Cyprus’s public debt is deemed sustainable and will continue the downward path it entered in 2015, in all four sensitivity analysis scenarios, the finance ministry said.
In the basic scenario, the government debt, which fell to a revised 107.1 per cent of economic output last year after peaking at 107.5 per cent in 2015, is expected to drop to 99.7 per cent in 2018, the finance ministry said in its fiscal risks report, dated September 2017. Under the same scenario, the public debt is expected to further fall to 94.6 per cent of gross domestic product (GDP) in 2019 and to 88.8 per cent the following year.
The first scenario provides for an increase in the annual interest rate of public debt by 0.5 percentage points over the next three-year period, the second a slowdown of economic growth by also 0.5 per cent, the third a reduction of the primary surplus generated by 0.5 per cent of economic output and the fourth a combination of the other three scenarios with a deviation of each variable by 0.25 percentage points, the ministry said.

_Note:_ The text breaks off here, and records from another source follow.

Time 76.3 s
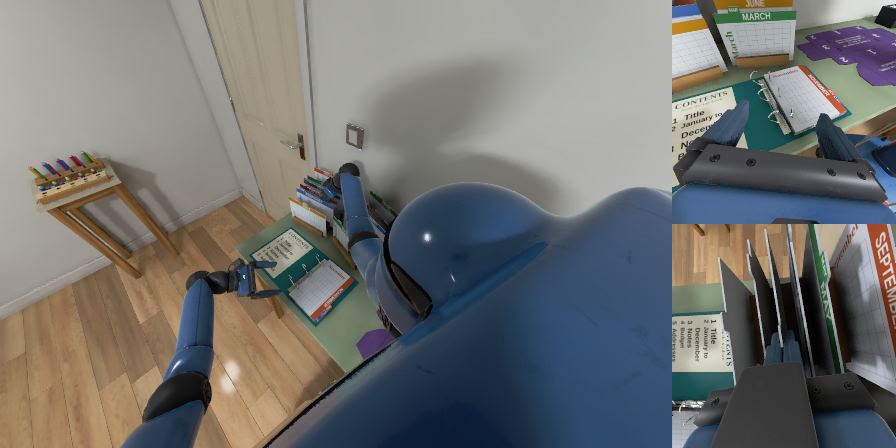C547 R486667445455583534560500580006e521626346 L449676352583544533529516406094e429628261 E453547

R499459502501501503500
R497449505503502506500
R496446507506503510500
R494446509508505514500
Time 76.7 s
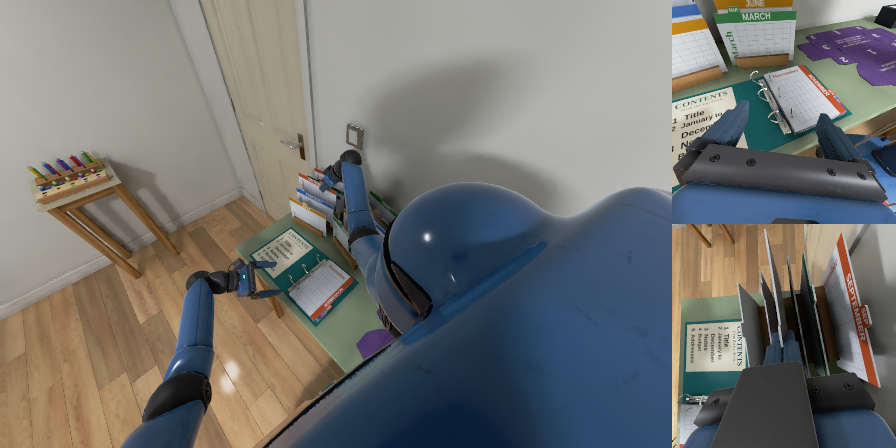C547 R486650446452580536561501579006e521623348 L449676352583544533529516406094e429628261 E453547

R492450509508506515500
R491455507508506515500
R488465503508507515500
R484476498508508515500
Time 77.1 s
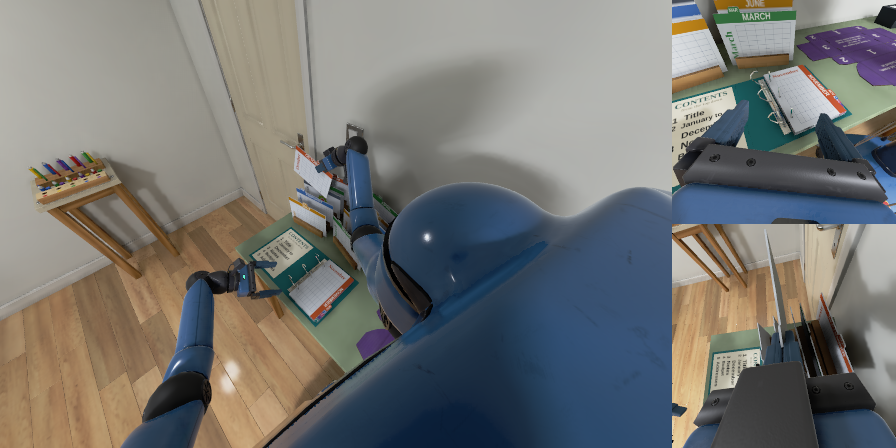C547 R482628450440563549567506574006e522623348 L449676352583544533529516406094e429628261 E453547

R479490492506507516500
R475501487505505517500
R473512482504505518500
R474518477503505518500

While all four scenarios allow for a reduction of public debt as a percentage of GDP, the fist scenario, that provides for increase in borrowing costs, leads to a gradual decline of public debt to 91.9 per cent by 2020, the largest drop among all four scenarios, the ministry said. The economic slowdown scenario, on the other hand, will allow public debt to drop to 101.3 per cent by 2020.
Under the third scenario, the reduced primary deficit will allow the government to reduce debt to 96.2 per cent in three years, the finance ministry said. Last, under the fourth scenario, which provides a mixture of deviations from base-scenario, the government will be in position to reduce its debt to 97.4 per cent.
In September, the ministry revised its economic growth forecast to 3.6 per cent from a previous 3 per cent. The economy is expected to expand next year around 3 per cent and growth is forecast to slow down to 2.7 per cent in 2019 and 2020. The government is expected to generate a fiscal surplus of 1 per cent of GDP next year compared to 0.9 per cent this year. In 2019, it is expected to post a 1 per cent increase and a further 1.1 per cent the following year.